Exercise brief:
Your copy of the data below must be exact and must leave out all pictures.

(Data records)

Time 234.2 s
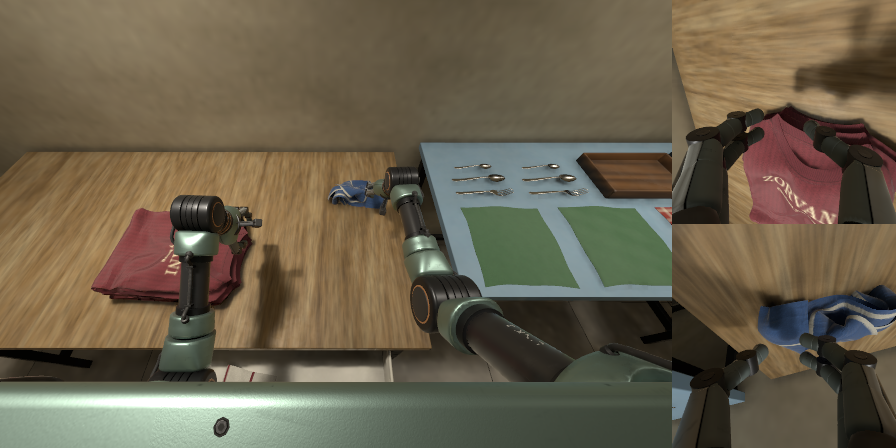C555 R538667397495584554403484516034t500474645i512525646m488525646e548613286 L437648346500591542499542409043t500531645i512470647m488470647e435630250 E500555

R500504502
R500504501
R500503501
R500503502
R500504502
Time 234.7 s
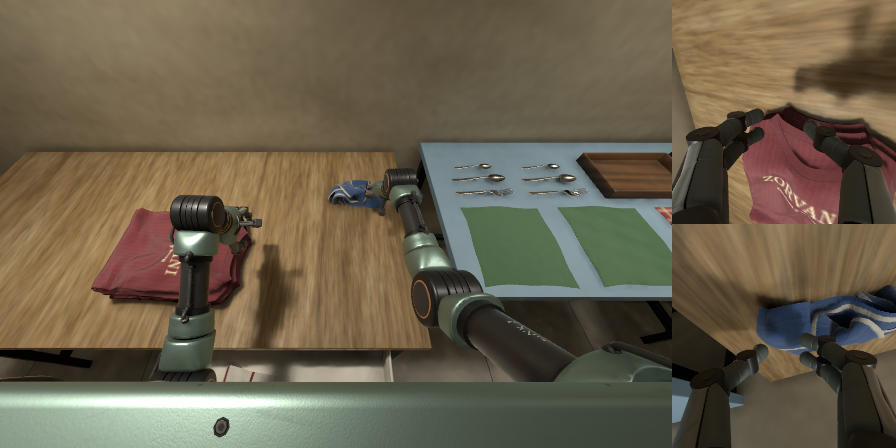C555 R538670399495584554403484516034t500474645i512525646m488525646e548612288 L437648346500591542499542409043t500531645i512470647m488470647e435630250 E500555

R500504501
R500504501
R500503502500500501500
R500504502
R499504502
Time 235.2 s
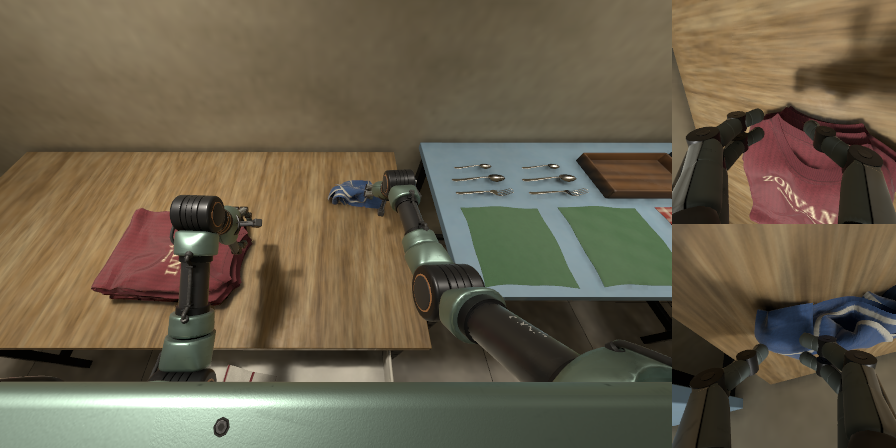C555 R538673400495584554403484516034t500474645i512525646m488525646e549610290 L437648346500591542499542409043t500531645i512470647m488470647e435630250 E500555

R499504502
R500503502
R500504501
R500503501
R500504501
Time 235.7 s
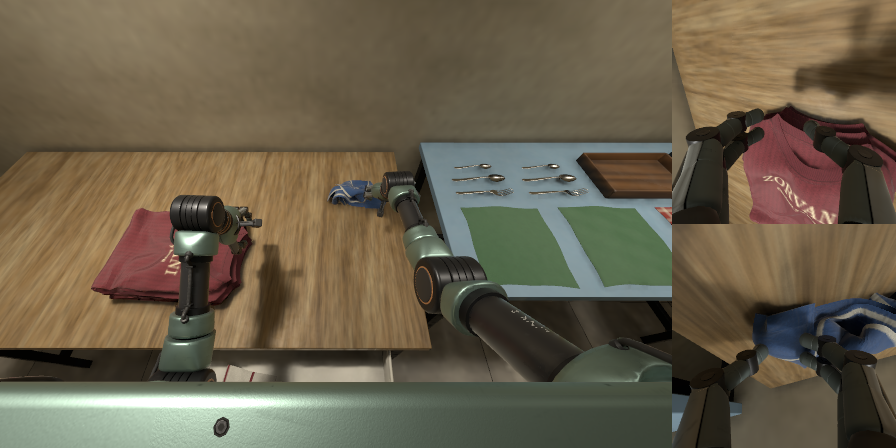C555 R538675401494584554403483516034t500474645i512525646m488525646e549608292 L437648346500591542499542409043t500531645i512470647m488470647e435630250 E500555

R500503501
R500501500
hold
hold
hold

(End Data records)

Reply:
Time 234.2 s
C555 R538667397495584554403484516034t500474645i512525646m488525646e548613286 L437648346500591542499542409043t500531645i512470647m488470647e435630250 E500555

R500504502
R500504501
R500503501
R500503502
R500504502
Time 234.7 s
C555 R538670399495584554403484516034t500474645i512525646m488525646e548612288 L437648346500591542499542409043t500531645i512470647m488470647e435630250 E500555

R500504501
R500504501
R500503502500500501500
R500504502
R499504502
Time 235.2 s
C555 R538673400495584554403484516034t500474645i512525646m488525646e549610290 L437648346500591542499542409043t500531645i512470647m488470647e435630250 E500555

R499504502
R500503502
R500504501
R500503501
R500504501
Time 235.7 s
C555 R538675401494584554403483516034t500474645i512525646m488525646e549608292 L437648346500591542499542409043t500531645i512470647m488470647e435630250 E500555

R500503501
R500501500
hold
hold
hold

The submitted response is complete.